Sequestrata maxi discarica: sversava metalli pesanti nel torrente
Le indagini della procura e dei carabinieri forestali
Un'imponente discarica - occupa una superficie di oltre 15 ettari - è stata sequestrata a Odolo. Il blitz dei carabinieri forestali della stazione di Vobarno è scattato martedì mattina, al termine di una lunga indagine coordinata dal sostituto procuratore della Repubblica Donato Greco.
Nella discarica - attiva dal lontano 1988 - vengono smaltite le scorie prodotte dalle numerose acciaierie del territorio: attualmente ospita più di due milioni di tonnellate di rifiuti, che hanno completamente colmato l'alveo dove scorreva il torrente Rio Vergomasco. Del corso d'acqua rimane ormai solamente un breve tratto di circa 300 metri.
Stando alle indagini dei militari, dal 2005, il gestore del sito autorizzato di smaltimento (una società consortile) non avrebbe rispettato le prescrizioni contenute nel provvedimento amministrativo che ne autorizza l’esercizio, provocando così l’inquinamento delle acque e dei sedimenti del torrente. Nell'alveo del corso d'acqua è infatti stata rilevata la presenza di metalli pesanti in misura superiore alle concentrazioni fissate dalla legge, tra cui zinco, piombo e cadmio, quest'ultimi due classificati dallo IARC come probabili cancerogeni per l'uomo.

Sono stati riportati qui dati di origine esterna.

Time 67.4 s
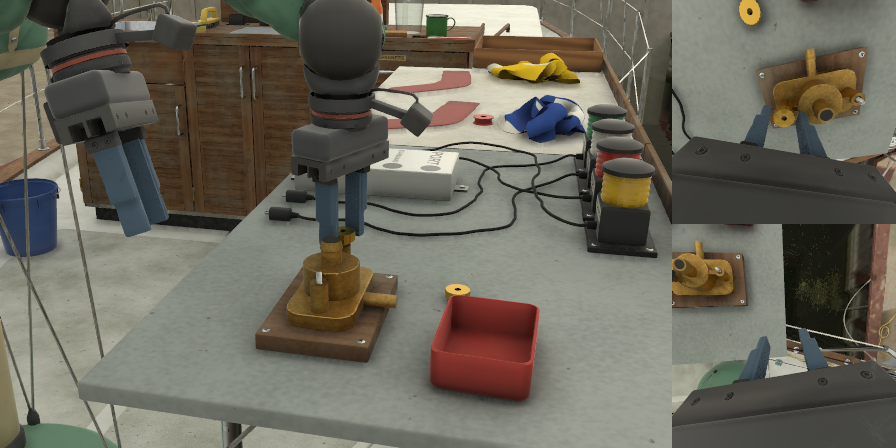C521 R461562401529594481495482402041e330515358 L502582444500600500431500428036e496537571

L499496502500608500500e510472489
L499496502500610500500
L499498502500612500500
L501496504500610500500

In buona sostanza, la società non avrebbe mai predisposto un idoneo sistema di raccolta e gestione del percolato e le scorie sono finite all'interno del torrente: "L’impianto di trattamento del percolato, che avrebbe dovuto essere dimensionato in modo da garantire la depurazione delle acque di dilavamento dell’intero sito di smaltimento, non ha infatti capacità sufficiente a raccogliere tutti i reflui prodotti dalla discarica, una parte dei quali viene dunque abusivamente riversata nel torrente tramite due tubazioni di scarico non autorizzate", si legge nel comunicato diramato dai carabinieri.

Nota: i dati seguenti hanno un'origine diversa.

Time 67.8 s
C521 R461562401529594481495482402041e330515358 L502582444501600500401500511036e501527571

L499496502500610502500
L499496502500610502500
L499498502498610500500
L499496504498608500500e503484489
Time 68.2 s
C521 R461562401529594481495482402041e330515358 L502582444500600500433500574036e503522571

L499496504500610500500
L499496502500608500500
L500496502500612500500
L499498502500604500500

Il mancato adeguamento dell'impianto ha comportato l'accusa dell'amministratore unico della società: è indagato per i reati di inquinamento ambientale aggravato e scarico non autorizzato di acque reflue industriali contenenti sostanze pericolose. Rischia – se l’ipotesi accusatoria verrà confermata – la reclusione da due a sei anni e fino a 100 mila euro di multa. Le attività di bonifica e ripristino ambientale dovranno essere eseguite dai responsabili, a proprie spese.